Page 16 of Murphy's Law


  “Sure,” Nick said easily. “I’ve mopped up liters of blood, my own and that of teammates. There’s not much that turns my stomach, believe me.”

  Guzzanti nodded. “It’s hard enough to clean up after the dead, we don’t like to worry about cleaning up after the living. So, now we can—”

  “Wait a minute.” Dante tried to quell the panic he’d felt at Guzzanti’s words. “I’m—we’re here to pick up the results of the autopsy.”

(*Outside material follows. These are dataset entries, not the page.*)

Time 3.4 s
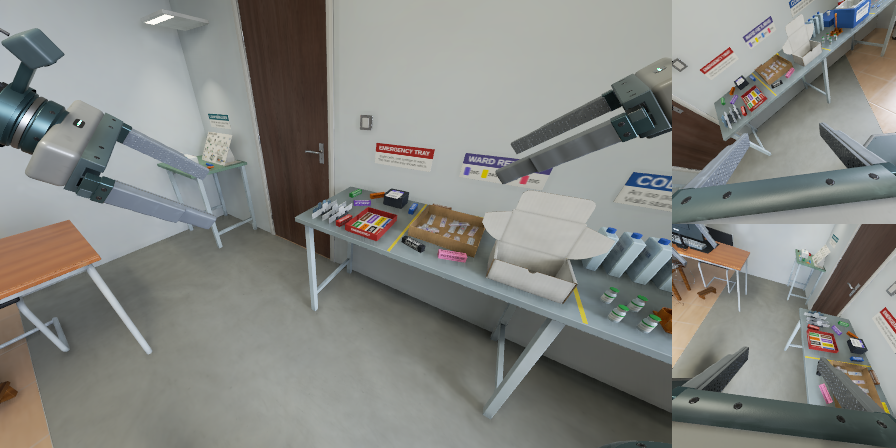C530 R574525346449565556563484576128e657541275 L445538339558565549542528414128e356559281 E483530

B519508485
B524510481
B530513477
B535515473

  Guzzanti scratched his crown of gray hair. “Well,” he drawled, “that would be kind of hard to do. Seeing as how the body hasn’t been posted yet.”

  Dante frowned. “Not posted? Why not? What is this? The man should’ve been posted yesterday. Who knows what clues we’re losing?”

  Guzzanti sighed. “You’re not losing anything. The American has been kept in the morgue under stable, chilled conditions. No deterioration has taken place. Trust me.”

  “Why wasn’t the autopsy done before?” Dante could feel his heart racing and a cold sweat filming his torso. His family knew about his weak stomach and gave him some mild grief, but nobody really realized how weak it was. At the thought of witnessing an autopsy his stomach seemed to float up his esophagus.

  In all his years as a cop, he’d managed to adroitly avoid attending autopsies. Loiacono attended them religiously, but Dante couldn’t figure out what a non-doctor could possibly get out of watching the process. He figured the doctor’s report was more than good enough.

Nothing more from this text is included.